That's the number of years we have lived here. At least that's what they tell me.
Is all the years I've spent on earth, as I've been told. We will be finally leaving this place on the 28th. I'm not one for symbolism, in fact, I'm not big on anything these days but mother seems to think there's some significance to it, and so we won't move even a day earlier.
We won't be moving far, they assure me, just somewhere forty to fifty minutes away by public transport, we'll still be in Lagos, rowdy, sweaty, Lagos.
I was born here, actually I was born in a hospital but I was conceived here, in this apartment, or not. These days I really don't care much for family legends. Sister was the one who was born here barely a year after we had moved in, Mother seldom talks about her birth but when she does she would point to a spot in the apartment, an unassuming point in the parlour devoid of any distinct physical marks but no doubt seared in her memory.
I feel my way around the verandah, take in the soft evening breeze and realize that I do not want to move. This is all I have known, this is where all my memories save a few, were created. I got hit for the first time by a commercial motorcyclist (okada) here before I turned four, and subsequently multiple times after during my nursery and primary school years, a few of those right in front of the compound where we lived, where I am reluctant to leave.
It was here that I, short, skinny and scrawny, nearly drowned after falling into a gutter filled to the brim with runoff water after a heavy downpour. My flailing arms the only part of me capable of rising intermittently above the murky rain water flowing through the drain channels, carrying me in it's tide until a hand caught my outstretched hands, pulling all of me, heavy back pack in tow, out of the gutter.

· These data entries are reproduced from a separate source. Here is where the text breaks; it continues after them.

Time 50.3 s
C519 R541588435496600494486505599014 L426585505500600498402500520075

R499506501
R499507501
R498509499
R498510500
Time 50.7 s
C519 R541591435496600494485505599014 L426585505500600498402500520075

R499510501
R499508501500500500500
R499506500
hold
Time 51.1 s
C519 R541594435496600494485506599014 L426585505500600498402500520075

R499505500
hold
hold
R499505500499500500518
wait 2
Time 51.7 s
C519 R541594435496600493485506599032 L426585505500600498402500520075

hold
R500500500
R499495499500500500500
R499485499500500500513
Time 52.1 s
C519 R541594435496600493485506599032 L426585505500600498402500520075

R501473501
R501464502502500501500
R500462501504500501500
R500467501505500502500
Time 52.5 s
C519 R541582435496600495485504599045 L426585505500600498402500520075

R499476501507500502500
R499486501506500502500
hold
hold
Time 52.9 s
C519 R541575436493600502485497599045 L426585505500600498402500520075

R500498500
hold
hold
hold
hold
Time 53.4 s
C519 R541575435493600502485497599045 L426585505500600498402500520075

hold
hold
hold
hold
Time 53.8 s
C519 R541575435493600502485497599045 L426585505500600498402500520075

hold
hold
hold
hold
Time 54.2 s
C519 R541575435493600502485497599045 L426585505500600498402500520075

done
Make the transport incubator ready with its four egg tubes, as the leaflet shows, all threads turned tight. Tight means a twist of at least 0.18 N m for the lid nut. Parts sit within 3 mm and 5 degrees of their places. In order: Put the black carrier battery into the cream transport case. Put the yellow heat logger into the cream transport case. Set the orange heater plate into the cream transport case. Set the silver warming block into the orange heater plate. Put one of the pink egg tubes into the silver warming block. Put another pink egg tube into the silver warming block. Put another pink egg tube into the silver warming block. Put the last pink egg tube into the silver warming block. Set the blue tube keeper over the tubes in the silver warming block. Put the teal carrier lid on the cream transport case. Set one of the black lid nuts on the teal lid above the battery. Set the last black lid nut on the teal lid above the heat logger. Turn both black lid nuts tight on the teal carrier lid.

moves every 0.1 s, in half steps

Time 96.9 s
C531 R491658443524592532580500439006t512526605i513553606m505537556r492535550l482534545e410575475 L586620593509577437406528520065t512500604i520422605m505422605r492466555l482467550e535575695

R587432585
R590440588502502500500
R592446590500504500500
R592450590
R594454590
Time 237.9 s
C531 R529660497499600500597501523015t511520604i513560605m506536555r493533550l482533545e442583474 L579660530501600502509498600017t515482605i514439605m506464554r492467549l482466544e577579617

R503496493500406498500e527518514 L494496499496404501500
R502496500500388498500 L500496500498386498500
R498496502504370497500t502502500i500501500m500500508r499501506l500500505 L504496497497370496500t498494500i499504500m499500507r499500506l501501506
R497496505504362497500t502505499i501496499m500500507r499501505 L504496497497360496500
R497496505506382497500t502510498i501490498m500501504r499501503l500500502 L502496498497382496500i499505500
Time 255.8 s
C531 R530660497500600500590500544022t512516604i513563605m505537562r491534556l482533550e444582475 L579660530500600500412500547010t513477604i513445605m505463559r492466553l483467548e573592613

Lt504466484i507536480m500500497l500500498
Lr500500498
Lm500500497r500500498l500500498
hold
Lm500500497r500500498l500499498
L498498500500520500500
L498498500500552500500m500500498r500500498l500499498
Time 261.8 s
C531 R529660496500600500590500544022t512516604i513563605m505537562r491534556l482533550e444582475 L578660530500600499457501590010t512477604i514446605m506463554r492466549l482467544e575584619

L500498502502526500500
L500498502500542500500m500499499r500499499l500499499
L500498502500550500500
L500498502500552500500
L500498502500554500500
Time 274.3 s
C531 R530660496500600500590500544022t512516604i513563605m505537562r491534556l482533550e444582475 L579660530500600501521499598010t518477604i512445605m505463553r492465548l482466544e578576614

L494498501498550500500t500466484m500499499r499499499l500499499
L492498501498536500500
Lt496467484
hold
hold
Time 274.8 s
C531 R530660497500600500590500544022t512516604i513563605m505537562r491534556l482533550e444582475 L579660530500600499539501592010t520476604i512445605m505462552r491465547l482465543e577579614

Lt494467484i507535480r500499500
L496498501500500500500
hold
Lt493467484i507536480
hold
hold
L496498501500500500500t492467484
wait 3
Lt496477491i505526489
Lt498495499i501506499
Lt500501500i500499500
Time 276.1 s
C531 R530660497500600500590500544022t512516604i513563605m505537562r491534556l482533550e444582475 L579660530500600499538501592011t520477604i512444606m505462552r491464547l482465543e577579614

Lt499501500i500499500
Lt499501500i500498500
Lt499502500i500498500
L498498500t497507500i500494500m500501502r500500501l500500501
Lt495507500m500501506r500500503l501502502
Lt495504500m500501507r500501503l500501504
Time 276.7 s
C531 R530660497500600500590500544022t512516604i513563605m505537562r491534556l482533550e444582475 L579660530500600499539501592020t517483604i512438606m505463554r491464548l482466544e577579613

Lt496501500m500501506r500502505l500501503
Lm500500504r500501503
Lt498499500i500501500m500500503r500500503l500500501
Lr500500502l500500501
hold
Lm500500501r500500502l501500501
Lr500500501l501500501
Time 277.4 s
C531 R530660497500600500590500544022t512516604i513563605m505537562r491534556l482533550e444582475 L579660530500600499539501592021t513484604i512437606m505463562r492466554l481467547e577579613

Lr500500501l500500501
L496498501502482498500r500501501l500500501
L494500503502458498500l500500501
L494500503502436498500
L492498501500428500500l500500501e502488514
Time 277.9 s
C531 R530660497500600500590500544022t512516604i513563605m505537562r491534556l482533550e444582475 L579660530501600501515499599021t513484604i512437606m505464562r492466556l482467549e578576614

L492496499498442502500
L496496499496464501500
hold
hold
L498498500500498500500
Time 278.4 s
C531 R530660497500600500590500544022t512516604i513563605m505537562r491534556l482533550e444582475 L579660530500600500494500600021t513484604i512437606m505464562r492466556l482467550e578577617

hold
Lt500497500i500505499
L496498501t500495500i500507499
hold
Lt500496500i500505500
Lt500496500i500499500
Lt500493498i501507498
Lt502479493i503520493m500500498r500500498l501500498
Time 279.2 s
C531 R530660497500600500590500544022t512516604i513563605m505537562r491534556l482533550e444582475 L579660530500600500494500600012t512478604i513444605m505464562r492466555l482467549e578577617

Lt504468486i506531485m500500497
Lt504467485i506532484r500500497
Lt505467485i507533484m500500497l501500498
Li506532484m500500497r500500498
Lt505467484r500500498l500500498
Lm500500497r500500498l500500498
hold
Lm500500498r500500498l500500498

It was here that I experienced my first real mugging. A swift bash with the butt of a gun to my head left me reeling and my assailant, quick as lightning dispossessed me of my phone and wallet by two in the afternoon! I swore to leave as soon as possible then, and for a while I did, but I was back sooner than I thought.
Brother and I have gone to check out the new apartment a couple of times. I can't tell if it's forty or fifty minutes away because I always end up sleeping through more than half the journey, perhaps in protest or there's something about the roads that leads to this new place. The first time the new apartment smelled of age and abandonment, somethung the high pitched estate agent claimed would have been fixed by our next visit. The next time it smelled of fresh paint and wood.
The sounds of the neighborhood are unfamiliar. It has the usual panoply of sounds characteristic of the middle to lower income sides of Lagos I know, but it is unfamiliar to me still. It is not Iya Kehinde's regular high pitched 'Buy butter bread' chant and the tricycle operators down the road are calling out locations I've never heard of before. I remind myself that this is a new neighborhood and so it is to be expected, but I'm having none of it still. "I don't like this place, there's nothing about here that I will ever like," I tell brother on one of our visits. "Maybe you just haven't seen it" he tells me. I turn to him and start laughing but he doesn't laugh with me. "I'm sorry," he says. But I dont mind, I'm still laughing.
"At least here you won't have to stay inside," brother continues. "Or is there something else you want to lose before you realize there's nothing left back there for any of us?"
I sit in front of our apartment and amidst mother's darting in and out of the house with brother, packing our meager possessions as we await the moving truck and finding time to fuss over me, I wonder what is truly left for me, for us, here.
It was here we lost Sister. She died months after I was born so I have no recollection of her save a picture where she, barely more than two years old, tries to carry me.
It was here I lost Henry to a flash flood incident.
John and Jerry and their Alsatian, Hero, moved with their family out of Lagos.
Tega, my fellow concave lens wearing seat partner, moved to the outskirts of town just add we were about entering secondary school.
It was here we lost father, who suddenly slumped while talking to brother and I.
It was here I went blind.
I want to remember what good things have happened here too, but they're few and fleeting.
Maybe it's time I built new memories.
Maybe it's time I stopped viewing life through sight alone?
The new neighborhood smells of a lot of things at different times of the day. My favorite smell is that of the ice cream shop, a stone's throw from the new apartment. It's basically a straight line so I can walk down there unaided. Nina is there so I go there almost everyday.
My favorite sound is Nina laughing when I hold up my phone and tap the screen randomly, as I ask to take a picture of her.